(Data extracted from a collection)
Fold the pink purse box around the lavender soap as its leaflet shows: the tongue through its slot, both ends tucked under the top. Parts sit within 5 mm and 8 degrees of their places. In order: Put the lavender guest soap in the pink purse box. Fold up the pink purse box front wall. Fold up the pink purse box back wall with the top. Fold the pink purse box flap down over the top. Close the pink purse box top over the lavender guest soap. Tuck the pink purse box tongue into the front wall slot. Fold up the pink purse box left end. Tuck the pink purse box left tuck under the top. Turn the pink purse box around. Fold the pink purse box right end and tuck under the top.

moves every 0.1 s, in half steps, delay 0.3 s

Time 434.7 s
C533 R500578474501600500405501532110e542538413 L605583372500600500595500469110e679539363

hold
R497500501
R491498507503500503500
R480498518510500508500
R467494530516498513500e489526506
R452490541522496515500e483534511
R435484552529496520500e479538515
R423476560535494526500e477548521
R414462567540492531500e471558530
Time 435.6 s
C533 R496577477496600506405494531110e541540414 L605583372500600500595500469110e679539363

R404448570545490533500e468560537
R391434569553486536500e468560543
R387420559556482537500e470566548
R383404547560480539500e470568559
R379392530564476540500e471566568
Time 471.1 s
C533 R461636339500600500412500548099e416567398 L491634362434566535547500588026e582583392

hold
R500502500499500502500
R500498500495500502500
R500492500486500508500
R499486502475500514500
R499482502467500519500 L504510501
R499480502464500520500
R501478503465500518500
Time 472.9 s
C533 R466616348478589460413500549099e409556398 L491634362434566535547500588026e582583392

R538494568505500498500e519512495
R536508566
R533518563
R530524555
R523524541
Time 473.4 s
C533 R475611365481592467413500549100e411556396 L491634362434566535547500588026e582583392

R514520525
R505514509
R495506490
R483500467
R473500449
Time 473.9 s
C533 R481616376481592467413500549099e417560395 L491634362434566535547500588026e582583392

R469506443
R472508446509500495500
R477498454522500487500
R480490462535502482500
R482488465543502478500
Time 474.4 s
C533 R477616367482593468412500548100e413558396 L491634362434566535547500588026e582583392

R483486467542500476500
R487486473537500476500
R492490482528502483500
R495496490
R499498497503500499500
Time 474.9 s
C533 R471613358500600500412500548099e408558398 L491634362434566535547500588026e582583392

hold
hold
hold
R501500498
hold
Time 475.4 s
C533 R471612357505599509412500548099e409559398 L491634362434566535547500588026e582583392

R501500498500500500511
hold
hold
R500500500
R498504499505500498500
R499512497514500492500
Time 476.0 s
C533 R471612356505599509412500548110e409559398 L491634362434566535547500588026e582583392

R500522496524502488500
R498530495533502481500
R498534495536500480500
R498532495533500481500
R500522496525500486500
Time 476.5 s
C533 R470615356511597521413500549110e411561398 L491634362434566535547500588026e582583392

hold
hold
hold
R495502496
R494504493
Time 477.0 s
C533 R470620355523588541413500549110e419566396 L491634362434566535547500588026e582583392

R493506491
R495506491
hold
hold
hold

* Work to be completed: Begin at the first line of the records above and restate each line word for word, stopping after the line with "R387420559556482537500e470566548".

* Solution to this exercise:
Fold the pink purse box around the lavender soap as its leaflet shows: the tongue through its slot, both ends tucked under the top. Parts sit within 5 mm and 8 degrees of their places. In order: Put the lavender guest soap in the pink purse box. Fold up the pink purse box front wall. Fold up the pink purse box back wall with the top. Fold the pink purse box flap down over the top. Close the pink purse box top over the lavender guest soap. Tuck the pink purse box tongue into the front wall slot. Fold up the pink purse box left end. Tuck the pink purse box left tuck under the top. Turn the pink purse box around. Fold the pink purse box right end and tuck under the top.

moves every 0.1 s, in half steps, delay 0.3 s

Time 434.7 s
C533 R500578474501600500405501532110e542538413 L605583372500600500595500469110e679539363

hold
R497500501
R491498507503500503500
R480498518510500508500
R467494530516498513500e489526506
R452490541522496515500e483534511
R435484552529496520500e479538515
R423476560535494526500e477548521
R414462567540492531500e471558530
Time 435.6 s
C533 R496577477496600506405494531110e541540414 L605583372500600500595500469110e679539363

R404448570545490533500e468560537
R391434569553486536500e468560543
R387420559556482537500e470566548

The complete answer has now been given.